Thomley admitted that co-conspirators formulated Advantage’s compounded medications without regard to the needs of patients but instead with the goal of increasing reimbursements paid by health care benefit programs. To inflate her profit, she admittedly obtained prescribers’ signatures on blank prescription forms and then filled out those forms with the names of her children and Tricare beneficiaries that she and her husband recruited from the community to receive these medications.

She also admitted her role in a money-laundering and tax evasion scheme that she and other co-conspirators used to conceal the fraudulent proceeds and evade taxes. Thomley evaded paying approximately $6.6 million in income taxes, she admitted, and from approximately April 2012 through January 2016, health care benefit programs reimbursed Advantage and other pharmacies involved in the scheme at least $200 million.

The government seized more than $15 million in cash and other assets from Thomley, which will be forfeited in connection with her plea.

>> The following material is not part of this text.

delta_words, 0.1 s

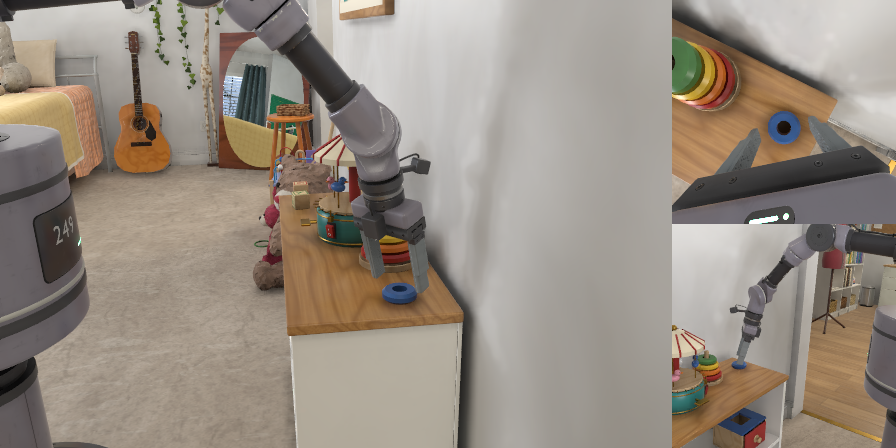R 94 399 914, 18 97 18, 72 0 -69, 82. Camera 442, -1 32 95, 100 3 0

Her sentencing is July 2.

Since 2017, nine other people in this scheme have pleaded guilty and one was convicted.

Federal Way, Wash.: Tax preparer Lina Pastars, 52, has been convicted of eight counts of aiding and assisting in preparing false income tax returns.

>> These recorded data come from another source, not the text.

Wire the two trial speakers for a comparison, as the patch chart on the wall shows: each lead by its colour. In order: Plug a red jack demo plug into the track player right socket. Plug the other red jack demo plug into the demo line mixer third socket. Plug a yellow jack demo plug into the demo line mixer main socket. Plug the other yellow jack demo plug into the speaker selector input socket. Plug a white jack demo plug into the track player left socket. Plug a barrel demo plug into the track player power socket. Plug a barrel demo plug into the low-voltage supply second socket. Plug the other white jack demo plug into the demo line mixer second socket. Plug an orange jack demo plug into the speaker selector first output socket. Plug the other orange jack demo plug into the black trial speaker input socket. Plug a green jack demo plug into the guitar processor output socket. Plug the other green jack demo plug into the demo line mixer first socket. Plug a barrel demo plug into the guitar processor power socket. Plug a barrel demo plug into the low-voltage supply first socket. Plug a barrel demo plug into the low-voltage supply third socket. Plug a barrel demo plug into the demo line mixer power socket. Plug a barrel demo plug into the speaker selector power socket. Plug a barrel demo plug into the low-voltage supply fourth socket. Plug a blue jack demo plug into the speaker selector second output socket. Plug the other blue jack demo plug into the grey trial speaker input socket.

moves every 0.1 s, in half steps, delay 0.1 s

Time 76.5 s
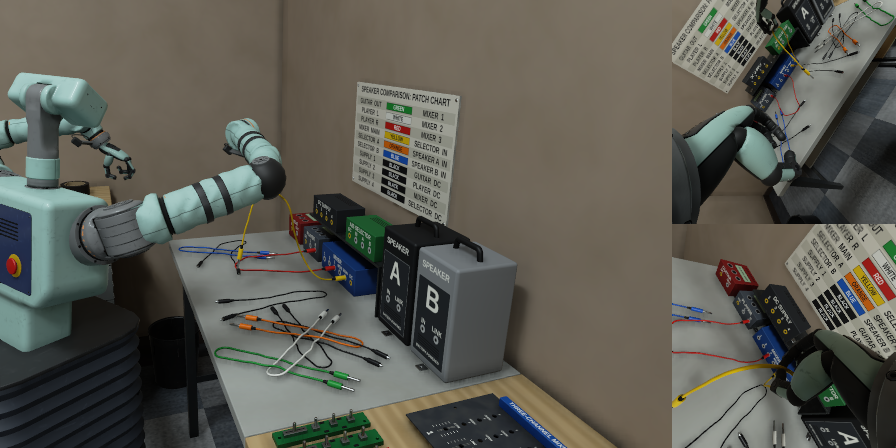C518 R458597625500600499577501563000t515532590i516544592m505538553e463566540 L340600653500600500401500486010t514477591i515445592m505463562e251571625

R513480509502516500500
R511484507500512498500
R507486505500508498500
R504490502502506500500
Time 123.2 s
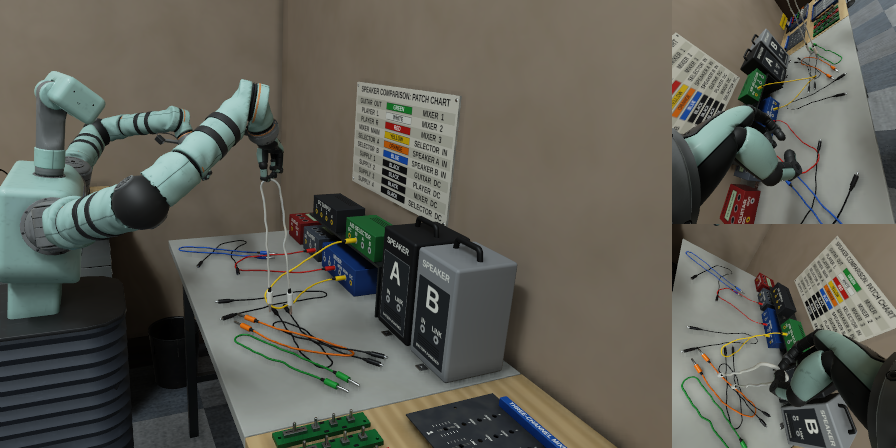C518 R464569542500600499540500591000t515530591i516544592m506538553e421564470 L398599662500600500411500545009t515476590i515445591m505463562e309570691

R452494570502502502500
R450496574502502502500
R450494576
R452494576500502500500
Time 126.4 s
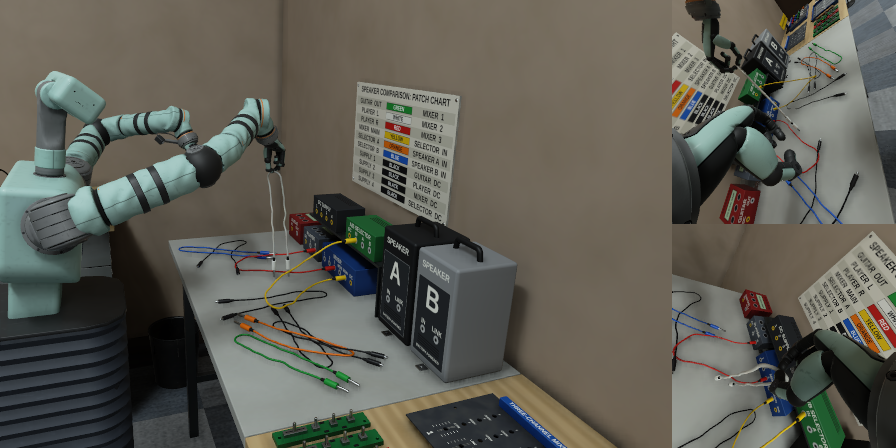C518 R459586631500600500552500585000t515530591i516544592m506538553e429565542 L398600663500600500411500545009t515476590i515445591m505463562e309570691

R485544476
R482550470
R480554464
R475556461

Pastars ran a prep business out of her home and collected higher fees from clients by inflating their deductions and refunds. According to testimony case records, investigation began in 2015 when the IRS audited one of her clients whose 2012 return claimed more than $30,000 in unreimbursed business expenses. The clients claimed Pastars claimed the deductions without their knowledge.

The IRS then began a review of returns prepared by Pastars from 2012 to 2014 and discovered that the returns had unreimbursed employee business expenses that far exceeded the average claims in the Puget Sound region. Analysis revealed that Pastars claimed unreimbursed business expenses for clients that were three to four times the average claim.

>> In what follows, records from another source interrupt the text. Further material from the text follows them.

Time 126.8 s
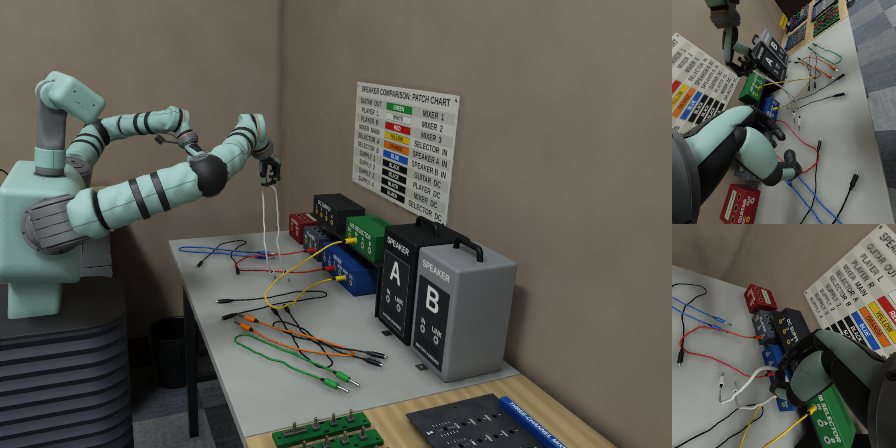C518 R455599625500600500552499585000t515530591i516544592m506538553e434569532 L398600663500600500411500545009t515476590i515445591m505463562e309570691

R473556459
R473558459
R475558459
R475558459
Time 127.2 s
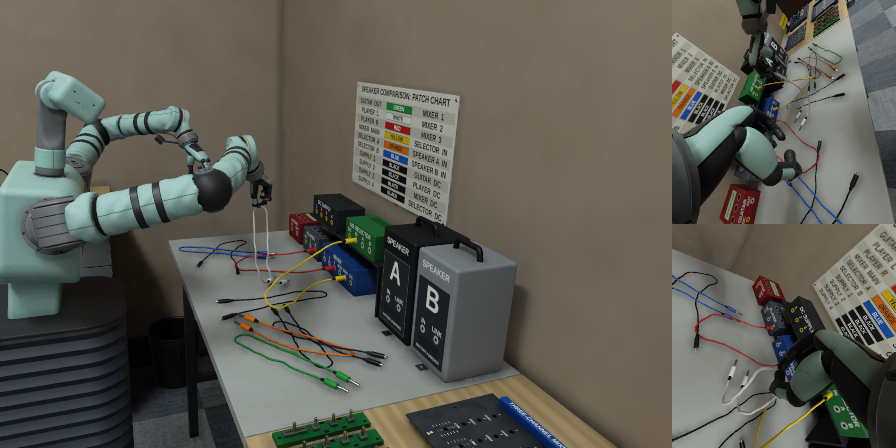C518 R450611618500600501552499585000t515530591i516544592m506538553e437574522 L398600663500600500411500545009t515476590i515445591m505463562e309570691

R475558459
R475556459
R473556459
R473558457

On two occasions in spring 2015, undercover IRS agents went to Pastars posing as tax prep clients; both were very clear that they had no employee business expenses. Nevertheless, Pastars claimed thousands of dollars in unreimbursed expenses so that the returns showed a refund. She also increased the fee that she charged each undercover agent saying, “If I do deduction I charge more.”

Most of her clients paid in cash, making her profit from the scheme difficult to trace. But based on clients who paid by check or via an online payment system, Pastars went from 159 returns prepared in 2012 to 366 prepared in 2015. Over those same years her trackable income from tax prep increased ten-fold, from $6,500 in 2012 to $65,470 in 2015. (Those figures do not account for clients who paid in cash.) Analysis of returns she prepared between 2012 and 2015 revealed that she inflated deductions for business expenses and charitable donations as much as $4 million.

Sentencing is June 28. Aiding and assisting in the preparation of false income tax returns is punishable by up to three years in prison and a $100,000 fine.